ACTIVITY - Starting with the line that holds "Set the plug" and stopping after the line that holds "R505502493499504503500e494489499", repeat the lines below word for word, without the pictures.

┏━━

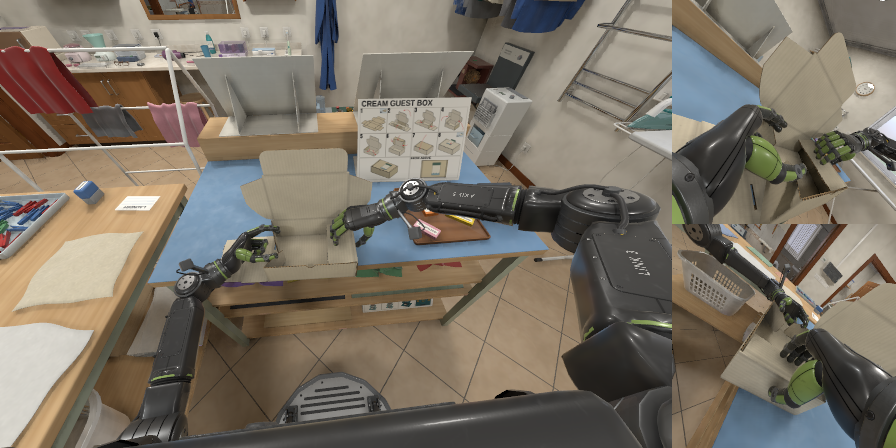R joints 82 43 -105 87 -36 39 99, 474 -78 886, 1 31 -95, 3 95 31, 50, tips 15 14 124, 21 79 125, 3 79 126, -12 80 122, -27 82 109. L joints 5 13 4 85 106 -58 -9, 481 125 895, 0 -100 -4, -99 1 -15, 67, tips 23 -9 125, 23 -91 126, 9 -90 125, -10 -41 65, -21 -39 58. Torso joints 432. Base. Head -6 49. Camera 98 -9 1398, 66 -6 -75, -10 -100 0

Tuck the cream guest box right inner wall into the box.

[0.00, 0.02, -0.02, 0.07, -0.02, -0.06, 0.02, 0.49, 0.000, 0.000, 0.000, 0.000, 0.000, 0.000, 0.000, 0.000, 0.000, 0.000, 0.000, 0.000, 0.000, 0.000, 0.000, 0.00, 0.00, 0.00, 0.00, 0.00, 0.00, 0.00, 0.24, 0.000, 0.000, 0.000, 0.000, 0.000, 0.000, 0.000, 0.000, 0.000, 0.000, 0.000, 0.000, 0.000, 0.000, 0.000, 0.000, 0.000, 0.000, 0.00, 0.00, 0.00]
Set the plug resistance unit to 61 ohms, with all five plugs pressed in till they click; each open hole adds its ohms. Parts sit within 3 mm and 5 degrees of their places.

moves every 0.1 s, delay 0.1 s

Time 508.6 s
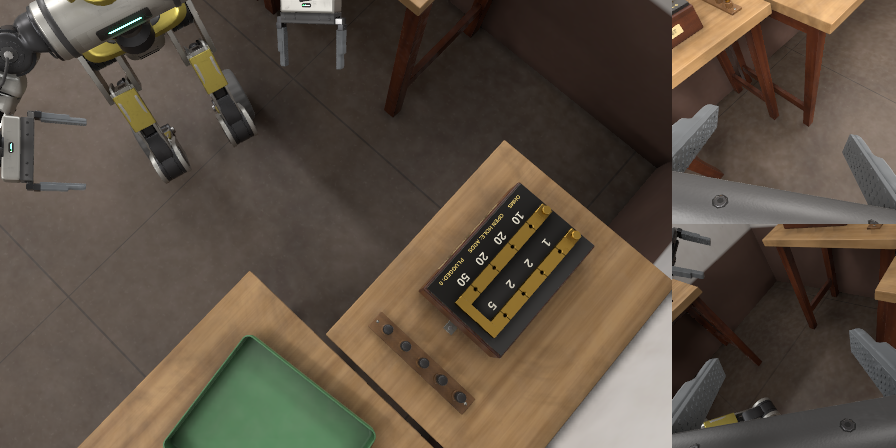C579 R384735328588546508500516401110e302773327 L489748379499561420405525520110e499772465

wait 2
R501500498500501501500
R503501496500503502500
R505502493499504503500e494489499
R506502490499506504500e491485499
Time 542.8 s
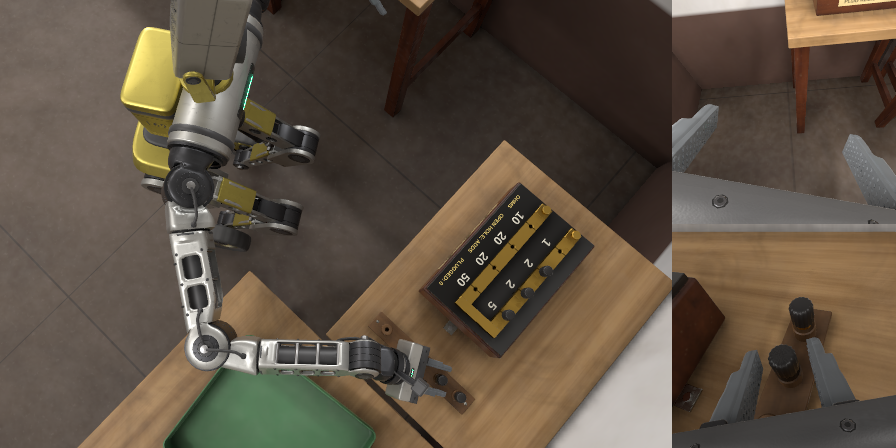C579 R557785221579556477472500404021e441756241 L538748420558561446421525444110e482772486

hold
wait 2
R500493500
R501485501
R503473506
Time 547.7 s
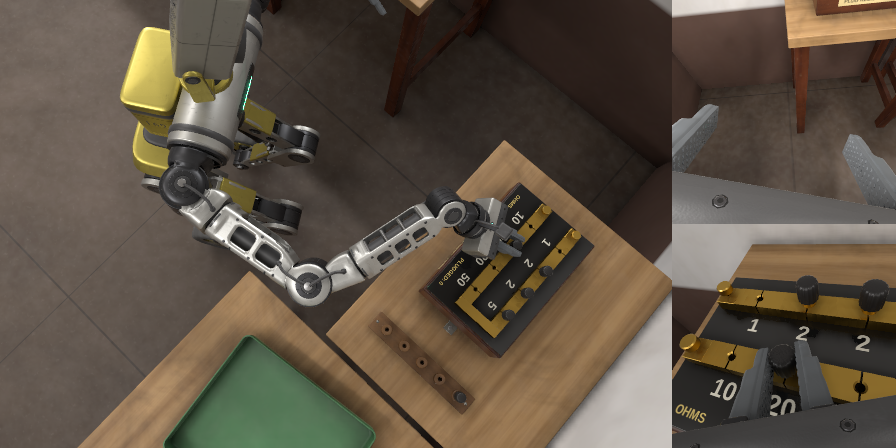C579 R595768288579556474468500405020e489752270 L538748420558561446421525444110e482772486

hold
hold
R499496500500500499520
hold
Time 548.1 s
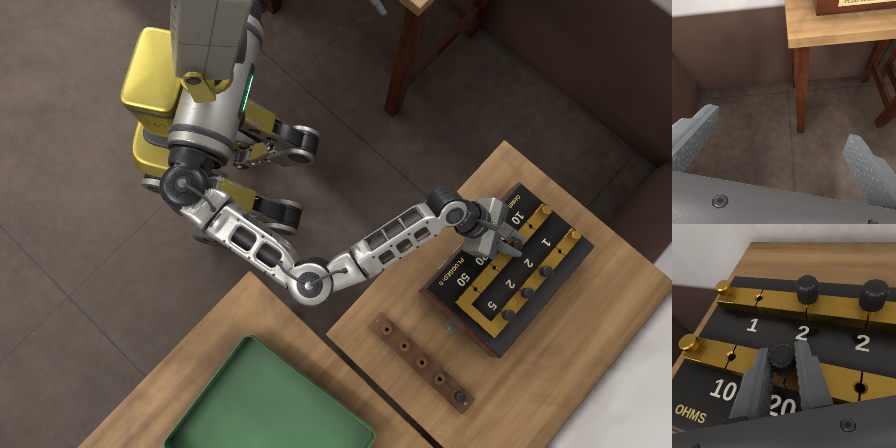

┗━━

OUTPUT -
Set the plug resistance unit to 61 ohms, with all five plugs pressed in till they click; each open hole adds its ohms. Parts sit within 3 mm and 5 degrees of their places.

moves every 0.1 s, delay 0.1 s

Time 508.6 s
C579 R384735328588546508500516401110e302773327 L489748379499561420405525520110e499772465

wait 2
R501500498500501501500
R503501496500503502500
R505502493499504503500e494489499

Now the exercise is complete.